Michael S. Tsirkin Dec. 17, 2015, 2:34 p.m. UTC | #8
On Thu, Dec 17, 2015 at 03:02:12PM +0100, Peter Zijlstra wrote:
> On Thu, Dec 17, 2015 at 03:26:29PM +0200, Michael S. Tsirkin wrote:
> > > Note that virtio_mb() is weirdly inconsistent with virtio_[rw]mb() in
> > > that they use dma_* ops for weak_barriers, while virtio_mb() uses
> > > smp_mb().
> > 
> > It's a hack really. I think I'll clean it up a bit to
> > make it more consistent.
> > 
> > To simplify things, you may consider things before
> > the optimization brought in by
> > 	commit 9e1a27ea42691429e31f158cce6fc61bc79bb2e9
> > 	Author: Alexander Duyck <alexander.h.duyck@redhat.com>
> > 	Date:   Mon Apr 13 21:03:49 2015 +0930
> > 
> > 	    virtio_ring: Update weak barriers to use dma_wmb/rmb
> 
> That commit doesn't make any sense. dma_*mb() explicitly does _NOT_
> cover the smp_*mb() part.
> 
> Again, look at the ARM definitions, the smp_*mb() primitives use the
> inner coherence stuff, while the dma_*mb() primitives use the outer
> coherent stuff.

Does outer coherent imply inner coherent?
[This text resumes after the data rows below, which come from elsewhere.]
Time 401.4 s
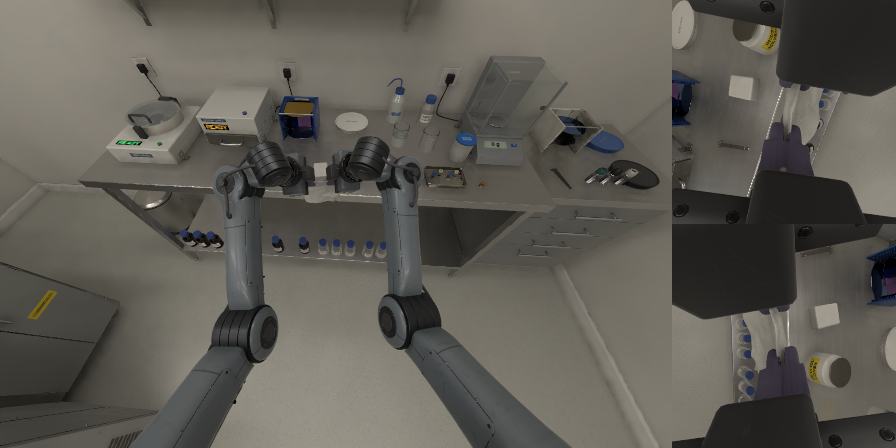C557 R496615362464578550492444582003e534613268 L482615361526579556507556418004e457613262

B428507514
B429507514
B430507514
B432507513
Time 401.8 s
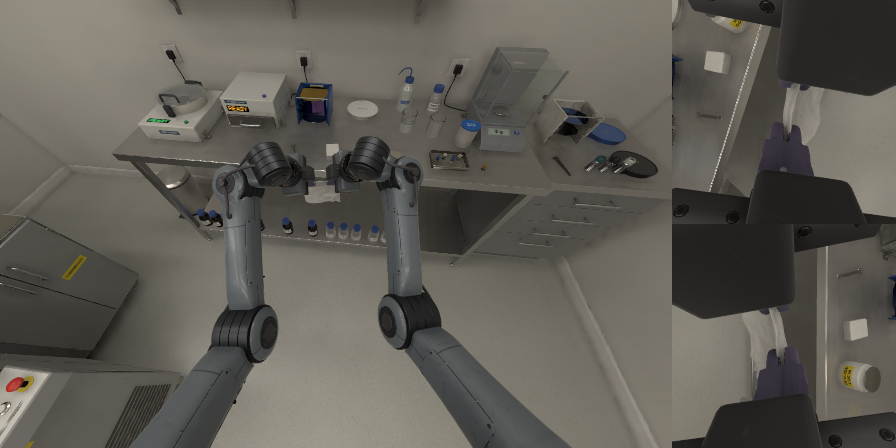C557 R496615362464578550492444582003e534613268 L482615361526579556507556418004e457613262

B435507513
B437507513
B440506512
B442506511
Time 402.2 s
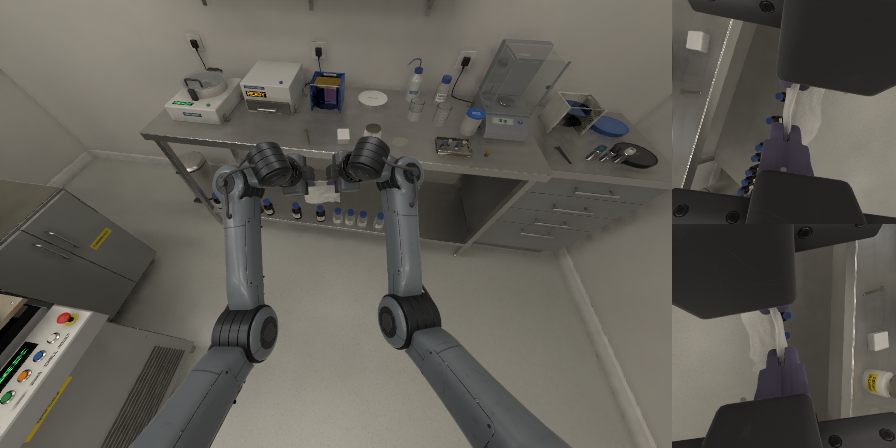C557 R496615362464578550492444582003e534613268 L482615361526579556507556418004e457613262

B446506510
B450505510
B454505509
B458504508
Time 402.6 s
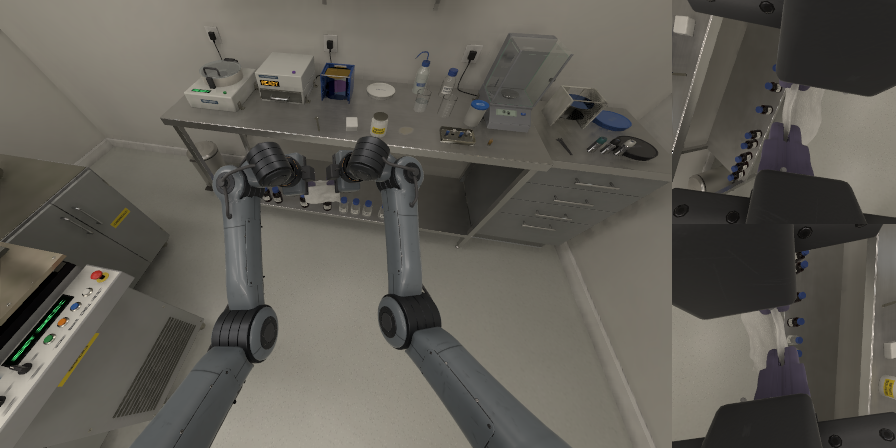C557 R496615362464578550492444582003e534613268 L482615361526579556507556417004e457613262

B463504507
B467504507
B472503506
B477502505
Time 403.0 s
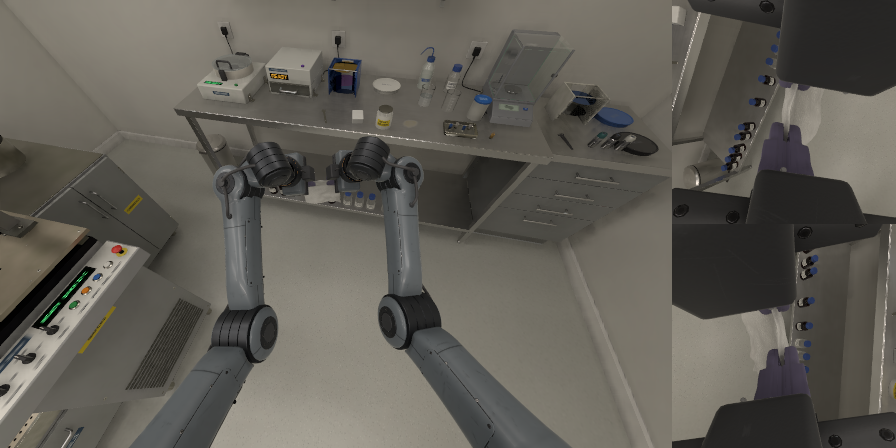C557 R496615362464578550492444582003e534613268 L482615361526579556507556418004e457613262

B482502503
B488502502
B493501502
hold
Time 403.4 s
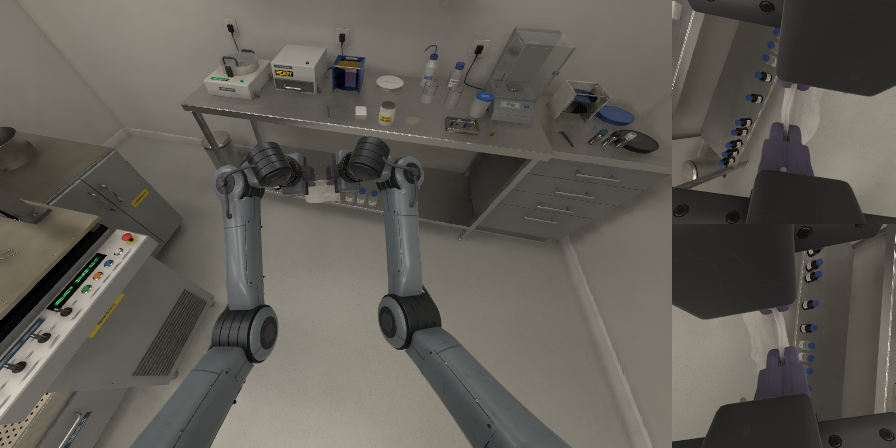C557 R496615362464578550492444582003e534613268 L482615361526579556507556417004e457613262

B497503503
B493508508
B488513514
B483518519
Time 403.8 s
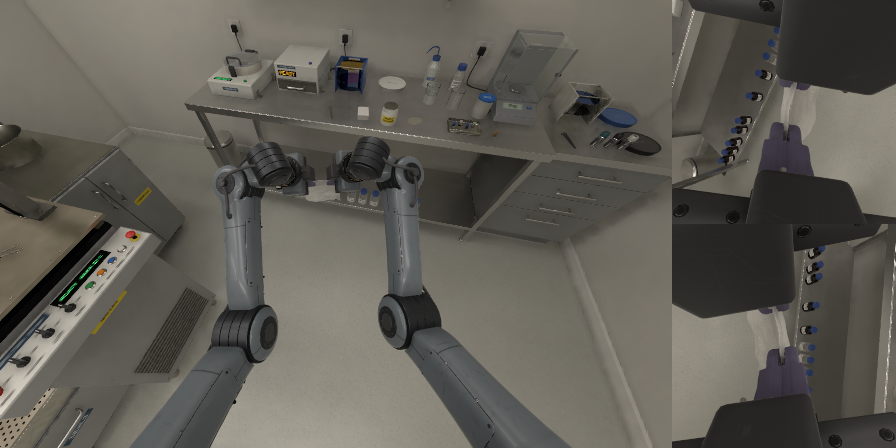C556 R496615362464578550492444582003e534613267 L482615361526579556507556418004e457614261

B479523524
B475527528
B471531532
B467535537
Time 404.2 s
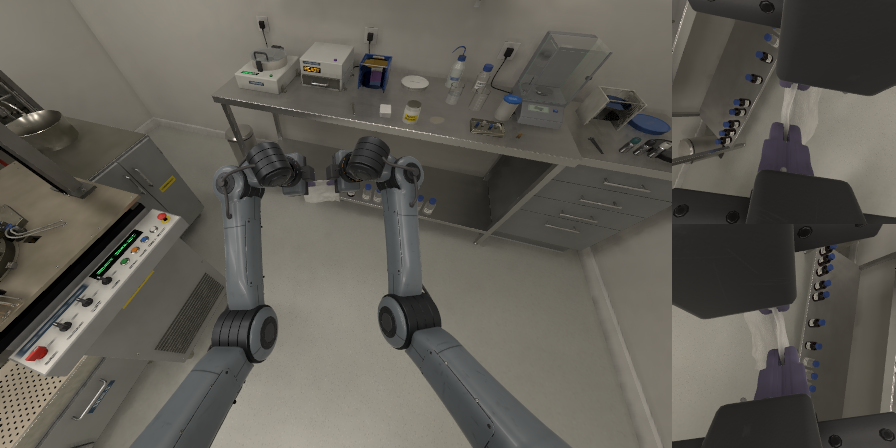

> the *mb() primitives cover both.
Peter Zijlstra Dec. 17, 2015, 2:39 p.m. UTC | #9
On Thu, Dec 17, 2015 at 04:33:44PM +0200, Michael S. Tsirkin wrote:
> On Thu, Dec 17, 2015 at 02:57:26PM +0100, Peter Zijlstra wrote:
> > 
> > You could of course go fix that instead of mutilating things into
> > sort-of functional state.
> 
> Yes, we'd just need to touch all architectures, all for
> the sake of UP which almost no one uses.
> Basically, we need APIs that explicitly are
> for talking to another kernel on a different CPU on
> the same SMP system, and implemented identically
> between CONFIG_SMP and !CONFIG_SMP on all architectures.
> 
> Do you think this is something of general usefulness,
> outside virtio?

I'm not aware of any other case, but if there are more parts of virt
that need this then I see no problem adding it.

That is, virt in general is the only use-case that I can think of,
because this really is an artifact of interfacing with an SMP host while
running an UP kernel.

But I'm really not familiar with virt, so I do not know if there's more
sites outside of virtio that could use this.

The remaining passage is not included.